Furthermore, the CFS represents a broad cross-section of society – women, LGBT students, students of colour, aboriginal students, and international students from nations oppressed by global imperialism. It seems a little privileged to argue that the CFS, as their representative, should completely ignore their issues and refuse to take positions in support of their rights, especially given what myself and others have seen about the racist nature of our university.

It also seems awkward to complain about the CFS taking stances on issues such as gender when above the authors are complaining that “While quick to pay lip service to marginalized and disenfranchised communities, evidence of actual progress is hardly forthcoming.” The authors decry the CFS for not making progress, then complain about the CFS taking stands on these issues. Do they want this acutal progress or not?

It is also absurd to claim that it is inapproprate to claim that the CFS is adopting campaigns such as Palestinian solidarity. First off, only the CFS-Ontario has a position on Palestine. I wish the national CFS, my provincial wing, or my local student union did, but they don’t (I wrote about this issue a few months ago). Also, CUPE Ontario and CUPW have voted to endorse the BDS movement against Israel – would it be logically consistent for these activists to also call for a decertification of these unions on that basis? Are they opposed to CUPE Ontario and CUPW’s endorsement of the BDS movement as well? Also, as someone who has a bit of experience in the Palestinian solidarity movement, I was under the impression that one of the goals of the BDS movement was to get large organizations to sign on and use their political and economic clout to end apartheid in Israel. It seems absurd to me that any Palestinian solidarity activist would oppose a civil society organization representing hundreds of thousands of students signing on to a BDS campaign. If anything, this only advances the cause and should make genuine Palestinian solidarity activists happy.

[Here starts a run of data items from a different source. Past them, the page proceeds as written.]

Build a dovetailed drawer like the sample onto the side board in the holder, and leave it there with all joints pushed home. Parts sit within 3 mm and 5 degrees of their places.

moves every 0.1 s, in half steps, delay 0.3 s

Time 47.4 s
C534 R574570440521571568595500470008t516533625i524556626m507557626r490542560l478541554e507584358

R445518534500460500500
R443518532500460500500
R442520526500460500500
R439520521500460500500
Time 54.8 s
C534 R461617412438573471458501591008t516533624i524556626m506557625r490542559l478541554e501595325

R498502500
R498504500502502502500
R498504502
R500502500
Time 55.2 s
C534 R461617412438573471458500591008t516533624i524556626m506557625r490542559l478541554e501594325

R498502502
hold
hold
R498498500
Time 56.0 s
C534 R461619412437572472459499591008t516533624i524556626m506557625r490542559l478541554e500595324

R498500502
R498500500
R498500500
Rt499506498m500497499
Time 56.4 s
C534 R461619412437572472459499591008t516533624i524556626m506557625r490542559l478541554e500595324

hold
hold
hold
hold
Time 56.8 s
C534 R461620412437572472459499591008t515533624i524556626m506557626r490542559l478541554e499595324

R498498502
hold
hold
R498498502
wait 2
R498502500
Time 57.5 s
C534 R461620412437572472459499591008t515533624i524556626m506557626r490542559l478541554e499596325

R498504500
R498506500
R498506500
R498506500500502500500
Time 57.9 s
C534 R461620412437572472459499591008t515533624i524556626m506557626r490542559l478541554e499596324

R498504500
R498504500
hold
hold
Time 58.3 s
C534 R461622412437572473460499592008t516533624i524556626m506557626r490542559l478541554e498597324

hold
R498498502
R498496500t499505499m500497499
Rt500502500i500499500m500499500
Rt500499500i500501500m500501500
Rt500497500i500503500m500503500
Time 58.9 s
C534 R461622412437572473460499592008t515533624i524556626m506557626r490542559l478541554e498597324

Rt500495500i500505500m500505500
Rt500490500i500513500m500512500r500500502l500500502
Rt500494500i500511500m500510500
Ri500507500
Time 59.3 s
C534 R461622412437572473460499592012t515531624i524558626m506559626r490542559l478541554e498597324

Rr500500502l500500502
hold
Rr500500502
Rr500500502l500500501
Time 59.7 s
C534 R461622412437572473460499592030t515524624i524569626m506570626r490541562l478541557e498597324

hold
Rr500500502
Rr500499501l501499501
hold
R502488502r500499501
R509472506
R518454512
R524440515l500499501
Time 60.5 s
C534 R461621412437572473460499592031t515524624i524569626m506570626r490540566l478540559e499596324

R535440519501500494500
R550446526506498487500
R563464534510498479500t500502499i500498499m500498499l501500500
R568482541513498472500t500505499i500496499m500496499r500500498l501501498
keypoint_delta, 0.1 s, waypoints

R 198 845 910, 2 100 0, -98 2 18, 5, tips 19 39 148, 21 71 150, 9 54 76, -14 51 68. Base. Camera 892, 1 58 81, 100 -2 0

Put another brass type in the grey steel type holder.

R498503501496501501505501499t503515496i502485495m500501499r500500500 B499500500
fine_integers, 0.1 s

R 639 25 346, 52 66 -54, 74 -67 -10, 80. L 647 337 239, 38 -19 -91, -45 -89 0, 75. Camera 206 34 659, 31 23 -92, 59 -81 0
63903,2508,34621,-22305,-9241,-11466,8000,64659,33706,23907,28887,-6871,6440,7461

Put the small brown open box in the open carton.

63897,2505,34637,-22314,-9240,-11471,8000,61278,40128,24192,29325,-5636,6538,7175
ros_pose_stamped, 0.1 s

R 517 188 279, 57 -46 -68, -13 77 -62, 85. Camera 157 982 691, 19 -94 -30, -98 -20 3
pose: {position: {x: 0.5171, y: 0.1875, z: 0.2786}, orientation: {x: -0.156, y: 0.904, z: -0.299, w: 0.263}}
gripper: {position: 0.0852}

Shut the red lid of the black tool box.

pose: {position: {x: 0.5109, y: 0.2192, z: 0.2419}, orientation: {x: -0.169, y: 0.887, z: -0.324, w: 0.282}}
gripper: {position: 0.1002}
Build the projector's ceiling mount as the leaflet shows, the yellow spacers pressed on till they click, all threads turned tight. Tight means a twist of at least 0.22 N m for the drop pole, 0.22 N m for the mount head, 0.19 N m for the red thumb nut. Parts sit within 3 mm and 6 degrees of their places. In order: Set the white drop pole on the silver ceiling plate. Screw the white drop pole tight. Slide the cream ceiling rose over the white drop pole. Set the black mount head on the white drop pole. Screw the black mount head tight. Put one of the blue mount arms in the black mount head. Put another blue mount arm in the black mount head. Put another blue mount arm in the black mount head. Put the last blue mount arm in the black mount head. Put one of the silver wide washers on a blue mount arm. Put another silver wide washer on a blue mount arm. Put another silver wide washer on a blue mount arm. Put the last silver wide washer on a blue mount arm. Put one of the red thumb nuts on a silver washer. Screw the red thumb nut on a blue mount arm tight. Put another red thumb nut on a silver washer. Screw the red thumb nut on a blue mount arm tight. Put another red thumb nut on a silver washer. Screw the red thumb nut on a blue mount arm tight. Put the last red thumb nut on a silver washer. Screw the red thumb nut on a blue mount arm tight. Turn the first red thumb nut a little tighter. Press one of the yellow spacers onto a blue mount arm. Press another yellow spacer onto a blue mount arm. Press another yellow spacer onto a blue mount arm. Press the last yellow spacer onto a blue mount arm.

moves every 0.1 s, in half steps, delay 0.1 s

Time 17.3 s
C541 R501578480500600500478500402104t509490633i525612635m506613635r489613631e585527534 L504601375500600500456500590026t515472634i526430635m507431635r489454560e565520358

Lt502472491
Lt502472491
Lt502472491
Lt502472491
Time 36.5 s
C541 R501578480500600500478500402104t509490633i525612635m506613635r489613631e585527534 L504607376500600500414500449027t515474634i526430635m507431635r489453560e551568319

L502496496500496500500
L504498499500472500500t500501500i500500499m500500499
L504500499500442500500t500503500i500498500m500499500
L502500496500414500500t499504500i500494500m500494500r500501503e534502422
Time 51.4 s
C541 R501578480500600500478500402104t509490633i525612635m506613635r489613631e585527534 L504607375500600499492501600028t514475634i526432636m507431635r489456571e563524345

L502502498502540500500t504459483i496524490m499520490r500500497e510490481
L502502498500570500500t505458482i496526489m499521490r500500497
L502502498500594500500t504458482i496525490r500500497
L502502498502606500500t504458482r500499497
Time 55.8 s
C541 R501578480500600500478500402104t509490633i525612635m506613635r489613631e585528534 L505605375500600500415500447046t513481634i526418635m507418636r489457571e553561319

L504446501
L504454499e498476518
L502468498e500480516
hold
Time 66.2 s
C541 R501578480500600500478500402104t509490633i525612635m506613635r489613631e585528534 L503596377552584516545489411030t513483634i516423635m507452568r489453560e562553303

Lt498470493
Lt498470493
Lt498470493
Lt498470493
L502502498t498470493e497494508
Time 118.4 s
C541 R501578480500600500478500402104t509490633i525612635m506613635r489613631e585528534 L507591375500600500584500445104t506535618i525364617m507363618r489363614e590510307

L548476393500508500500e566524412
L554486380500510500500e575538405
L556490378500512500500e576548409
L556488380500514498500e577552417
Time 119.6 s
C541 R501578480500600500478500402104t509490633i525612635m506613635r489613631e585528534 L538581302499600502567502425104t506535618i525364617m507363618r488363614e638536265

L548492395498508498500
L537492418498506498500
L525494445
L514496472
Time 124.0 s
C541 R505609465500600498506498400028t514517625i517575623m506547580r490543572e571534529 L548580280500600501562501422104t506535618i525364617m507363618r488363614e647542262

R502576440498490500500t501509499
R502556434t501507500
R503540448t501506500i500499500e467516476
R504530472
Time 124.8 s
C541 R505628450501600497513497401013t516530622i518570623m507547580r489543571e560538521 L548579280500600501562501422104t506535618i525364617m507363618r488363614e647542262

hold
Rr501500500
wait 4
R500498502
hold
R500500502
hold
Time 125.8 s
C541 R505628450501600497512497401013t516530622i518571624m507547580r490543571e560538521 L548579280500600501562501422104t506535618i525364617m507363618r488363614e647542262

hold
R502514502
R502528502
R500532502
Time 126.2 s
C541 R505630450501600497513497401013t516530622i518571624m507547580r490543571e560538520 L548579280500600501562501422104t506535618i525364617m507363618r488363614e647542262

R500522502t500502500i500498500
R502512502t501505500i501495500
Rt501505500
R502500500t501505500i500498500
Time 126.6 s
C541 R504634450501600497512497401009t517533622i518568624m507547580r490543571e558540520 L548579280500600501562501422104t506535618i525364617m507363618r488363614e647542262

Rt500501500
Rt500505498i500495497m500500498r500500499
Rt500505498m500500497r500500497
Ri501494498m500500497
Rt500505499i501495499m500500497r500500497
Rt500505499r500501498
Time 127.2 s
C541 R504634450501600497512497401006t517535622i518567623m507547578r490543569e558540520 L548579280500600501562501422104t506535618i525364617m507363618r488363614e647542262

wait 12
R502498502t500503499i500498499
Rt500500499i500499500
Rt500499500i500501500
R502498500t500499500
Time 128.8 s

Finally, to address the notion that these “matters of urgent importance to all students” are going untouched, that is flat out wrong. It is the absolute height of absurdity to claim that the tuition issue has gone untouched when it is pretty much the biggest thing the CFS has done last year, and the CFS has been routinely and unfairly criticized for focusing too much on tuition. Has the writer of this document ever seen this?

Some people may say that any “other” issues should be ignored until such time as the CFS has won on all the “core student issues”, but when you are a large civil society organization like a student union or a labour union, solidarity and coalition building is not something you maybe get around to at some point when everything is peachy, it is something that you make time for. If we all decided to stop doing solidarity work until we’ve sorted out our own issues, no solidarity work would ever get done.

All in all, the CFS is far from perfect and I am sympathetic to genuine left critiques of the organization. And I am very intrigued by radical student federations such as ASSÈ in Quebec. But all that aside, I think we’re better off with the CFS than without. If you’re going to convince me that opposition to the CFS is a left position, you’re going to need a lot more than recycled Tiny Tory talking points and a rejection of any sort of solidarity campaigns.

Brian Latour is a student, activist, and student activist living in Winnipeg.